Fernando Sátiro

Personal information
- Full name: Fernando Cordeiro Sátiro
- Date of birth: 4 June 1937
- Place of birth: Fortaleza, Ceará, Brazil
- Date of death: 16 March 2025 (aged 87)
- Place of death: Fortaleza, Ceará, Brazil
- Position: Midfielder

Youth career
- –1954: Gentilândia

Senior career*
- Years: Team / Apps / (Gls)
- 1954–1958: Gentilândia
- 1958: → Ceará (loan)
- 1958–1961: São Paulo / 93 / (2)
- 1961–1963: XV de Piracicaba
- 1963–1965: Ferroviária
- 1966–1967: Fortaleza
- 1967: Uberaba

= Fernando Sátiro =

Brazilian footballer (1937–2025)

Fernando Cordeiro Sátiro (4 June 1937 – 16 March 2025) was a Brazilian professional footballer, who played as a midfielder.

==Career==
Champion for the modest Gentilândia in 1956, right midfielder Sátiro was the biggest highlight of that team.
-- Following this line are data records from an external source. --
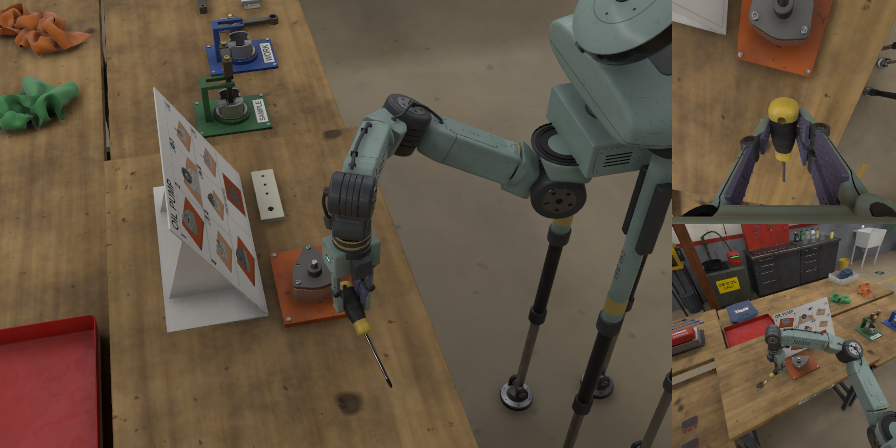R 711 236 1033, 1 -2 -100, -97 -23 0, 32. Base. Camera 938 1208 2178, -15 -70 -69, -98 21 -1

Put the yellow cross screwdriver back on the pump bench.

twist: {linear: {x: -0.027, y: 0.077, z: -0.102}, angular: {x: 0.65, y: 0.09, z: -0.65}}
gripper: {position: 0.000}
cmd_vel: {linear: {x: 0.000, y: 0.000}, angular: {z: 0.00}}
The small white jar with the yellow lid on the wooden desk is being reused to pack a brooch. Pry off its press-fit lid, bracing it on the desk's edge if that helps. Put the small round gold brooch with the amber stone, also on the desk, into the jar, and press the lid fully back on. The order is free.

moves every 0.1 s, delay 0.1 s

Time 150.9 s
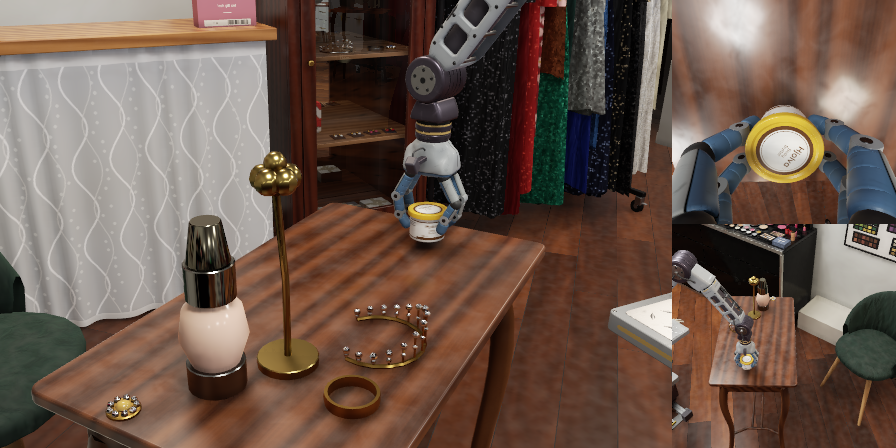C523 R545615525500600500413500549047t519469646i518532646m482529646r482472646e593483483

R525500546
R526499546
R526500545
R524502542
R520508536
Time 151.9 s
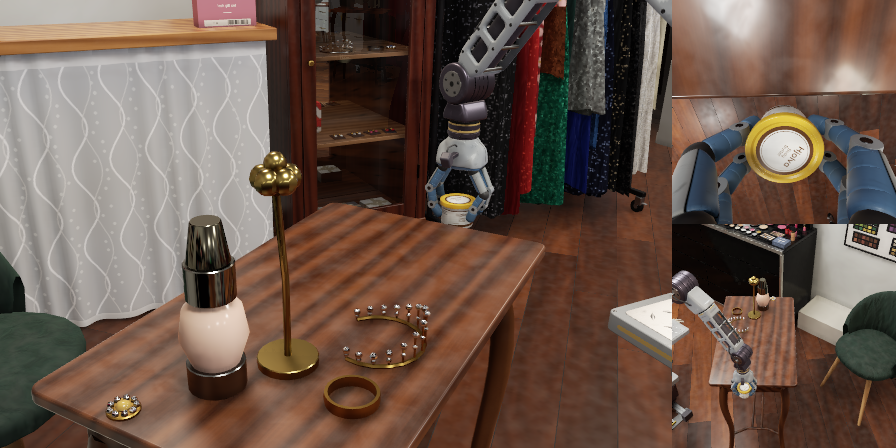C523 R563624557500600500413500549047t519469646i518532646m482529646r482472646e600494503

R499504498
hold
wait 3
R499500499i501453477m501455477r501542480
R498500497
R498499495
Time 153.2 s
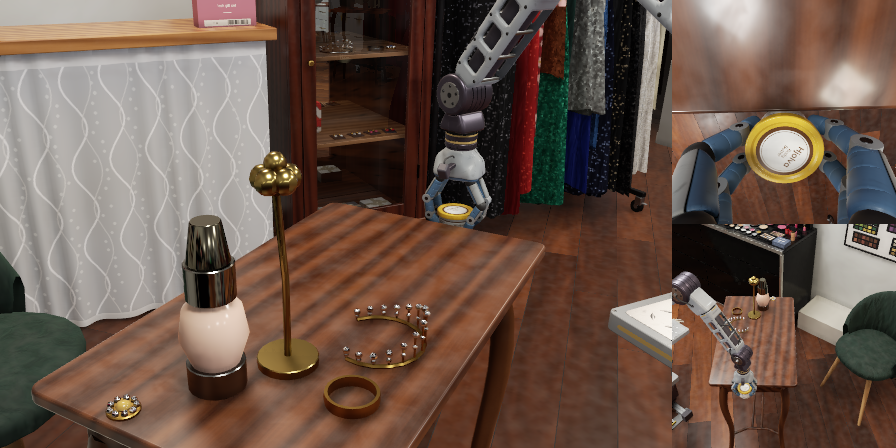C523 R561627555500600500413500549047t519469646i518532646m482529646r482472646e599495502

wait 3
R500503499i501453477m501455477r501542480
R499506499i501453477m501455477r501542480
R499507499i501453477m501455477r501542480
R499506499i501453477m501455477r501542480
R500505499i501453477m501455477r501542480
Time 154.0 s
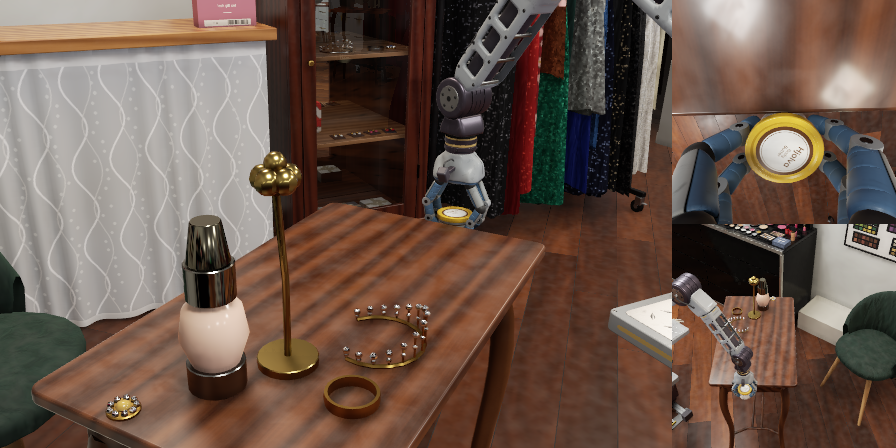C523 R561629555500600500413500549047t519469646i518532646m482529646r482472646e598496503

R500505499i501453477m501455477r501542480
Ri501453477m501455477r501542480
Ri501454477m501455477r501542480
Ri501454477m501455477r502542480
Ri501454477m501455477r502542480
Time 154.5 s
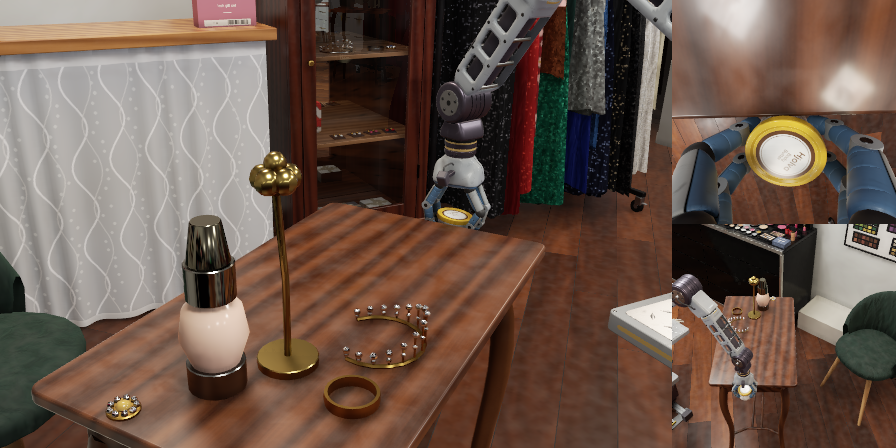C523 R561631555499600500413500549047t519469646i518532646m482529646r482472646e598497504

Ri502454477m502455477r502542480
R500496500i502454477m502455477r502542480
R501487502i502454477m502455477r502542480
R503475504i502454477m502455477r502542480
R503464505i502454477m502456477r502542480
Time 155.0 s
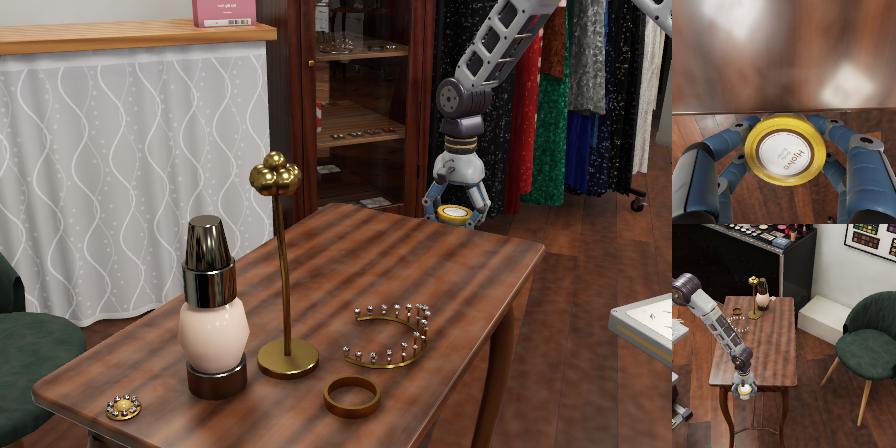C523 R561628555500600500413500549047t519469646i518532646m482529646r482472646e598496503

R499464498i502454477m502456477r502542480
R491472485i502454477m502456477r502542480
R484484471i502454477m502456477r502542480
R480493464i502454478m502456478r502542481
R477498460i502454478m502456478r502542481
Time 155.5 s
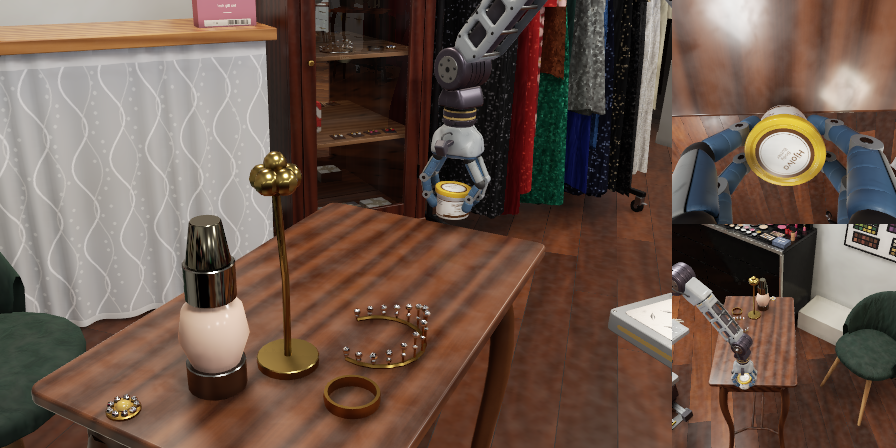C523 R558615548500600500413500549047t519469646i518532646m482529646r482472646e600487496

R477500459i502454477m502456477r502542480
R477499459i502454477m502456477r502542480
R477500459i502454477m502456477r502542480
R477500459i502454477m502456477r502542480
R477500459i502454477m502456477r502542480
Loaned to Ceará, he stood out in a friendly game against São Paulo, and his signing was therefore requested. Sátiro was present at the opening game of the Estádio do Morumbi, and provided the assist for Peixinho's goal.

==Death==
Sátiro died at his home in the city of Fortaleza, on 16 March 2025, at the age of 87.